ApacheCon - Keynotes

2010-11-25 23:20
The first keynote was given by Dana Blankenhorn – a journalist and blogger regularly publishing tech articles with a clear focus on open source projects. Focussed on the evolution of open source projects with a special focus on Apache.

Coming from a research background the keynote given by Daniel Crichton from NASA was very interesting to me: According to the speaker scientists are facing challenges that are all to known to large and distributed corporations. Most areas in science is currently becoming more and more dependent on data intensive experiments. Examples include but are not limited to

  • The field of biology where huge numbers of experiments are needed to decipher the internal workings of proteins, or to be able to understand the fundamental concepts underlying data encoded in DNA.
  • In physics hadron collider experiments huge amounts of data are generated with each experiment. With facilities for running such experiments are expensive to build and the amount of data generated is for too large to be analysed by just one team groups of scientists are suddenly facing the issue of exchanging data with remote research groups. They suddenly run into the requirement of integrating their system to those of other groups. All of a sudden data formats and interfaces have to somehow be standardised.
  • Running space missions used to be limited to just a very small number of research institutions in a very tiny number of countries. However this is about to change as more countries are gaining the knowledge and facilities to run space missions. Again this leads to the need to be able to collaborate towards one common goal.
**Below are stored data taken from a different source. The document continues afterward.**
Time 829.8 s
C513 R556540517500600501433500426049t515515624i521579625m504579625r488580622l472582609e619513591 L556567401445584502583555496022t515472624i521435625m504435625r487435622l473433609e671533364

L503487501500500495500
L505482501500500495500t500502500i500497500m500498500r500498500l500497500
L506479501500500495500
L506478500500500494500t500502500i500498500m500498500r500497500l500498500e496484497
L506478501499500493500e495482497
Not only are software systems so far distinct and incompatible. Even data formats used usually are incompatible. The result are scientists spending most of their time re-formatting, converting and importing datasets before being able to get any real work done. At the moment research groups are not used to working collaboratively in distributed teams. Usually experiments are run on specially crafted, one-of software that cannot be easily re-used, that does not adhere to any standards and that is being re-written over and over again by every research group. Re-using existing libraries is oftentimes a huge cultural shift as researchers seemingly are afraid of external dependencies, afraid of giving up control over part of their system.

One step into the right direction was taken by NASA earlier this year: They released their decision making support system OODT under a free software license (namely the Apache Software License) and put the project under incubation at Apache. The project currently is about to graduate to its own top level Apache project. This step is especially remarkable as successfully going through the incubator also means to have established a healthy community that is not only diverse but also open to accepting incoming patches and changes to the software. This means to not only give up control over your external dependencies but also having the project run in a meritocratic, community driven model. For the contributing organisation, this boils down to no longer having total control over the future roadmap of the project. In return this usually leads to higher community participation, and higher adoption in the wild.